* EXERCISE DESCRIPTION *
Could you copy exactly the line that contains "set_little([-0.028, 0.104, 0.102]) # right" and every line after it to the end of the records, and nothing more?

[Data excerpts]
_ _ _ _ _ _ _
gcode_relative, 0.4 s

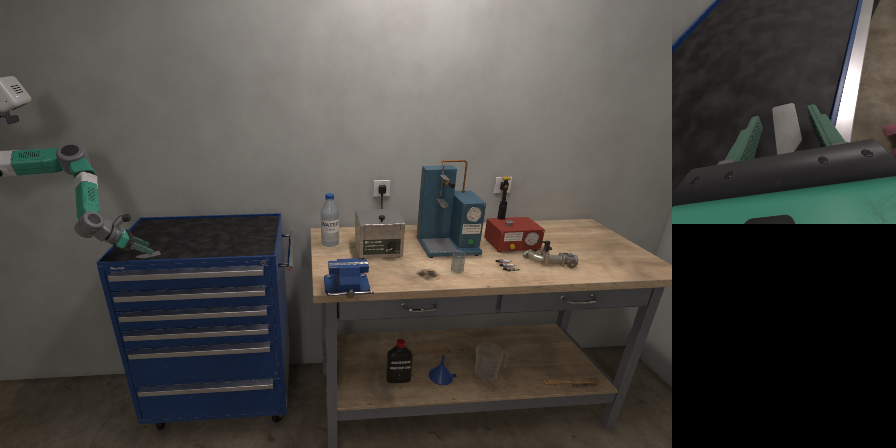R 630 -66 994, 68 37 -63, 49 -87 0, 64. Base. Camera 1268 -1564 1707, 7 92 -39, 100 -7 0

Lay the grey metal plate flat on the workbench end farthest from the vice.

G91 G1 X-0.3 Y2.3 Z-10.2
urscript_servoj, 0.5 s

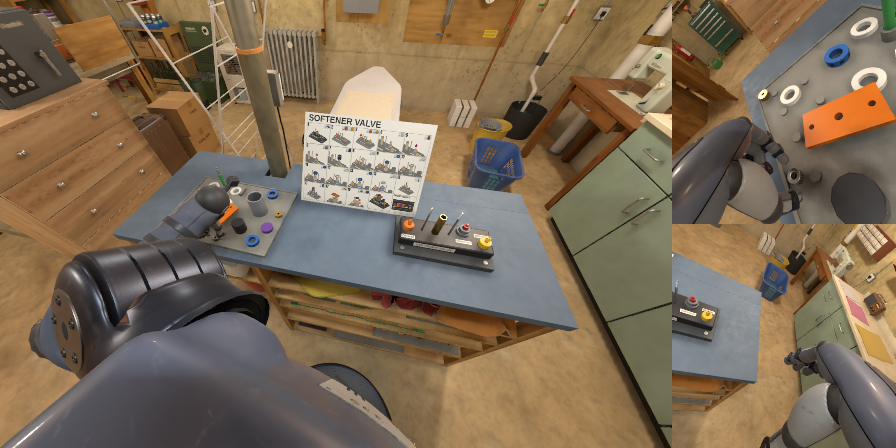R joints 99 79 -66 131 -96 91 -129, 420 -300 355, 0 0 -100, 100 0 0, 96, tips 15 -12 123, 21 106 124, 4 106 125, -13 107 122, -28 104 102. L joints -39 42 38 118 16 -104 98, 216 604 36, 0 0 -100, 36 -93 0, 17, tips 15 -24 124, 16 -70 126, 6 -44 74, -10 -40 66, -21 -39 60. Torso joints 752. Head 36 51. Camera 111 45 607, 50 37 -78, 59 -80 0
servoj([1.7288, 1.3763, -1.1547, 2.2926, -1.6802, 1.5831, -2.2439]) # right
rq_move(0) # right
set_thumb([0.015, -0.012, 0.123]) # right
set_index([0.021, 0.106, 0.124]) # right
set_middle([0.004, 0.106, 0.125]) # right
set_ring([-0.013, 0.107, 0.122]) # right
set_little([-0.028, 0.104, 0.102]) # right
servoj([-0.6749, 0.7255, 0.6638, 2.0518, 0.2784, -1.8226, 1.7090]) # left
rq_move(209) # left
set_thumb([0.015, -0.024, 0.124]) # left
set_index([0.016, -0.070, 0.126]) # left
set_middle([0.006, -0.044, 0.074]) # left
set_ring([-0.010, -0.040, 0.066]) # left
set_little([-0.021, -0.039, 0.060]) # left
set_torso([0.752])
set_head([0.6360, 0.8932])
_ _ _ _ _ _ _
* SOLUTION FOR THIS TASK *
set_little([-0.028, 0.104, 0.102]) # right
servoj([-0.6749, 0.7255, 0.6638, 2.0518, 0.2784, -1.8226, 1.7090]) # left
rq_move(209) # left
set_thumb([0.015, -0.024, 0.124]) # left
set_index([0.016, -0.070, 0.126]) # left
set_middle([0.006, -0.044, 0.074]) # left
set_ring([-0.010, -0.040, 0.066]) # left
set_little([-0.021, -0.039, 0.060]) # left
set_torso([0.752])
set_head([0.6360, 0.8932])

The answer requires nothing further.